I think your $i does not expand as expected. You should quote your arguments this way:
fileName=$(my_command | awk -F "[[:space:]]{2,}+" "NR==$i {print \$2}" | egrep "^[[:alnum:]]")
And you forgot the other ).
EDIT
As an update to your requirement you could just pass the rows to a single awk command instead of a repeatitive one inside a loop:
#!/bin/bash
ROWS=(11 12)
function my_command {
# This function just emulates my_command and should be removed later.
echo " id File Info OS
11 File Name1 OS1
12 Fi leNa me2 OS2
13 FileName 3 OS3"
}
awk -- '
BEGIN {
input = ARGV[1]
while (getline line < input) {
sub(/^ +/, "", line)
split(line, a, / +/)
for (i = 2; i < ARGC; ++i) {
if (a[1] == ARGV[i]) {
printf "%s %s\n", a[1], a[2]
break
}
}
}
exit
}
' <(my_command) "${ROWS[#]}"
That awk command could be condensed to one line as:
awk -- 'BEGIN { input = ARGV[1]; while (getline line < input) { sub(/^ +/, "", line); split(line, a, / +/); for (i = 2; i < ARGC; ++i) { if (a[1] == ARGV[i]) {; printf "%s %s\n", a[1], a[2]; break; }; }; }; exit; }' <(my_command) "${ROWS[#]}"
Or better yet just use Bash instead as a whole:
#!/bin/bash
ROWS=(11 12)
while IFS=$' ' read -r LINE; do
IFS='|' read -ra FIELDS <<< "${LINE// +( )/|}"
for R in "${ROWS[#]}"; do
if [[ ${FIELDS[0]} == "$R" ]]; then
echo "${R} ${FIELDS[1]}"
break
fi
done
done < <(my_command)
It should give an output like:
11 File Name1
12 Fi leNa me2

Shell variables aren't expanded inside single-quoted strings. Use the -v option to set an awk variable to the shell variable:
fileName=$(my_command | awk -v i=$i -F "[[:space:]]{2,}+" 'NR==i {print $2}' | egrep "^[[:alnum:]])"
This method avoids having to escape all the $ characters in the awk script, as required in konsolebox's answer.

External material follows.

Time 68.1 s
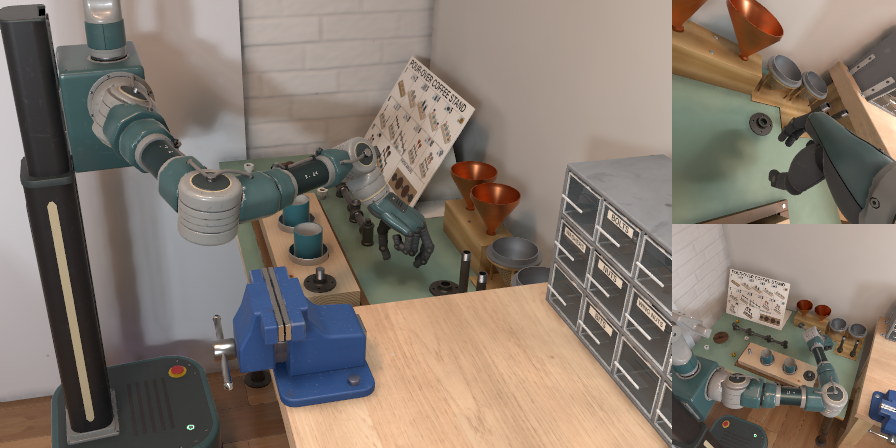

As you already heard, you need to populate an awk variable from your shell variable to be able to use the desired value within the awk script so thi:
awk -F "[[:space:]]{2,}+" 'NR==$i {print $2}' | egrep "^[[:alnum:]]"
should be this:
awk -v i="$i" -F "[[:space:]]{2,}+" 'NR==i {print $2}' | egrep "^[[:alnum:]]"
Also, though, you don't need awk AND grep since awk can do anything grep van do so you can change this part of your script:
awk -v i="$i" -F "[[:space:]]{2,}+" 'NR==i {print $2}' | egrep "^[[:alnum:]]"
to this:
awk -v i="$i" -F "[[:space:]]{2,}+" '(NR==i) && ($2~/^[[:alnum:]]/){print $2}'
and you don't need a + after a numeric range so you can change {2,}+ to just {2,}:
awk -v i="$i" -F "[[:space:]]{2,}" '(NR==i) && ($2~/^[[:alnum:]]/){print $2}'
Most importantly, though, instead of invoking awk once for every invocation of my_command, you can just invoke it once for all of them, i.e. instead of this (assuming this does what you want):
i=1
for num in rows
do
fileName=$(my_command | awk -v i="$i" -F "[[:space:]]{2,}" '(NR==i) && ($2~/^[[:alnum:]]/){print $2}')
echo "$num $fileName"
$((i++))
done
you can do something more like this:
for num in rows
do
my_command
done |
awk -F '[[:space:]]{2,}' '$2~/^[[:alnum:]]/{print NR, $2}'
I say "something like" because you don't tell us what "my_command", "rows" or "num" are so I can't be precise but hopefully you see the pattern. If you give us more info we can provide a better answer.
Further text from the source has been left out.